— Вот это вам, пожалуй, будет интересно, — дружелюбно сказал Имре. Снял с полки издание 1890 года — манифест первой венгерской социалистической рабочей партии, повитый колофоном «МК». — Наши предки работали вместе, — сказал Имре с милой улыбкой и предложил должным образом впечатленному гостю выпить.
Полтора месяца Имре оставался техническим ассистентом, обучая новых сотрудников (оставшихся не у дел фермеров, только что из деревни). Двое прежних его работников просто исчезли, еще один — Дьёрдь Тольди — скрывался с помощью Имре в типографском подвале. Каждое утро, пока человек Партии сидел в кабинете Имре, пытаясь разобраться в его бумагах, Имре стоял в типографском цехе и объяснял людям, которые никогда не работали с механизмом больше или сложнее мотыги, как превратить ежедневную порцию наклеенных на картон статей в тиражи партийных газет. Трижды Имре тайно выносил из типографии личные или семейные вещи. В своей квартире, которую он теперь делил с тремя семьями новых горожан, он хранил в коробке под кроватью подпорченный том стихов своего прадеда, маленькую печатную матрицу с колофоном «МК» и экземпляр «Мирного времени».

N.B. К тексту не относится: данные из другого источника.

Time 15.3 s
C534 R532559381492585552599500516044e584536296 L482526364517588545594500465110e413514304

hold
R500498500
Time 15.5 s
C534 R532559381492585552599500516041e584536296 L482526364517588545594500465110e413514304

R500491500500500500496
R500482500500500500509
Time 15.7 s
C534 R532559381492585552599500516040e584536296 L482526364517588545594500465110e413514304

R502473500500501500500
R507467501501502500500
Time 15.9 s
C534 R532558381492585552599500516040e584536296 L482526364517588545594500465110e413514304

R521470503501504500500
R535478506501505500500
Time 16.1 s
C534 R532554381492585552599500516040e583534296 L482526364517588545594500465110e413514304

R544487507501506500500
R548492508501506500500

По истечении полутора месяцев — новый штат обучен, насколько возможно ожидать при таких обстоятельствах, и у комиссара больше нет вопросов о том, где что хранится и что представлено в той или этой папке, — Имре забрали. В типографию явились два неприятных человека из тайной полиции АВО, [54] и партиец, в общем, всегда грубый, но не враждебный, вызвал Имре из типографского цеха к себе в кабинет, усадил на пол, сковал наручниками и оглашал его преступления, пока двое из АВО по очереди били Имре ногами. Комиссар негромко зачитывал обвинения: некоторые из новых работников типографии сообщили, что Имре называл революцию «злой жатвой», генерального секретаря Ракоши прозвал «козлиным хером» и предсказывал, что венгерские аристократы и британские шпионы скоро организуют восстание, и это восстание поддержат. Далее, один из новых соседей по квартире сообщил, что Имре и сам шпион, по книге «Чтобы хватило на всех» шифрует секретные послания американцам. У Имре хватило храбрости посмеяться над всеми этими сюжетами, и надо отдать должное: люди из тайной полиции и комиссар смеялись вместе с ним. А потом ударили ногой в пах.

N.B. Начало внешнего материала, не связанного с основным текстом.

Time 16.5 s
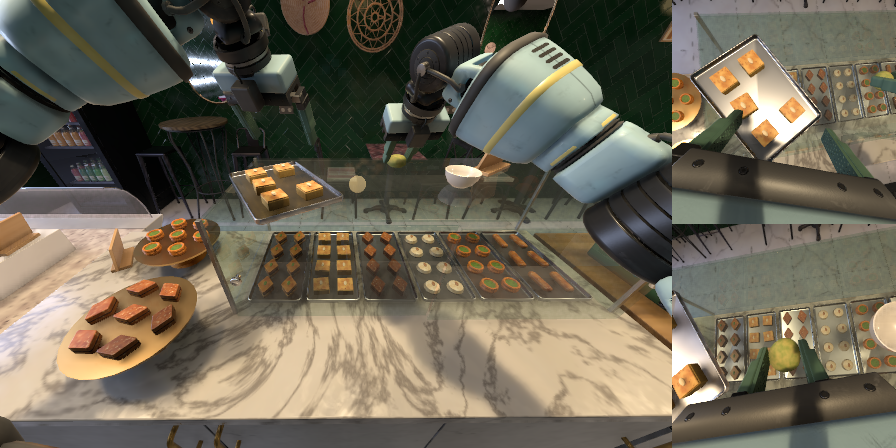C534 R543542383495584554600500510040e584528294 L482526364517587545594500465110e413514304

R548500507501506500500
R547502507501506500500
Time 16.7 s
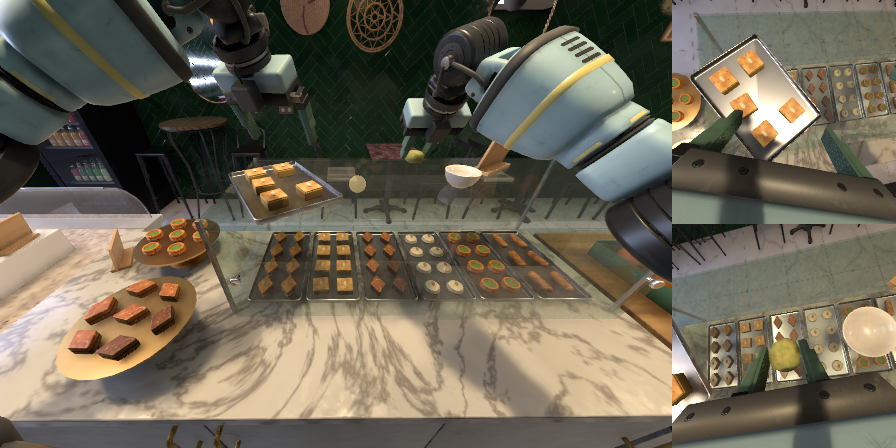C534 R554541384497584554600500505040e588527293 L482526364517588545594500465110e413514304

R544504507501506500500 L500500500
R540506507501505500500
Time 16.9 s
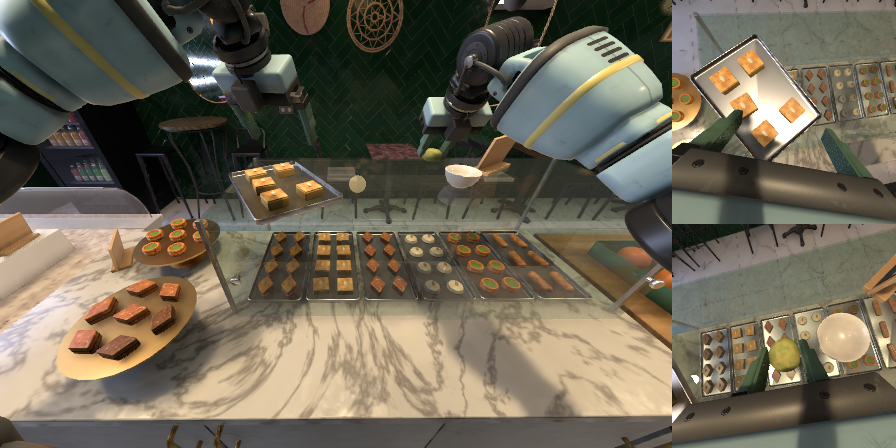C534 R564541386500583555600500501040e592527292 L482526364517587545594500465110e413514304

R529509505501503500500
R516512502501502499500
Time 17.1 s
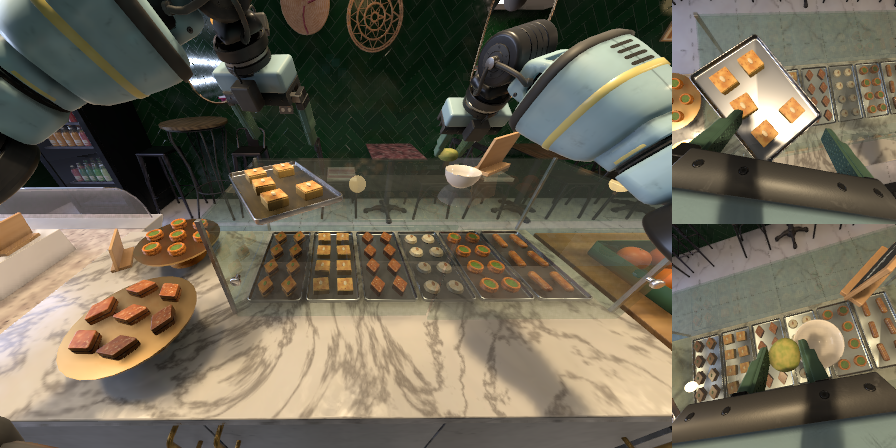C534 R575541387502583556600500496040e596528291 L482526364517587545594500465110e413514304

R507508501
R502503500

— Мы понимаем, что эти люди немного переусердствовали в своей лояльности Партии. Мы не дураки, — сказал партийный комиссар. — Но вот это не шутка. — Он помахал перед окровавленным плачущим юношей экземпляром «Мирного времени». — Это отвратительно. — И с размаху ударил Имре твердой тяжелой книгой по липу, сломав ему нос и два зуба. — У вас есть любимая картинка, мой господин Хорват? — вопросил партиец, но, не дожидаясь ответа, снова ударил Имре альбомом по лицу, на сей раз с другой стороны. — Наверное, вам нравится такая картинка, когда Партия еще не пришла к власти? — И ударил еще раз. — Портрет папочки? — И опять. — Милая картинка с роскошного праздника? — И еще раз. — Кто-нибудь из папочкиных друзей-нилашистов? — И еще раз. — Красивые фотографии свиньи-регента Хорти на прелестном черном коне? — И еще. Потом передышка, удары прекратились. — Эта книга вам очень нравится, великий господин Хорват? Мирное время без всякой Партии? — И ударил снова. — Ну, а это что значит? — Имре запомнит, как его спрашивали, как чужие крепкие руки оттягивали его окровавленную распухшую голову назад, и палец с окровавленным ногтем снова и снова злобно тыкал в колофон «МК» на последней странице «Мирного времени», пачкая его красно-коричневым. — Ну, так что это значит? Собираетесь нас перестрелять, великий господин Хорват?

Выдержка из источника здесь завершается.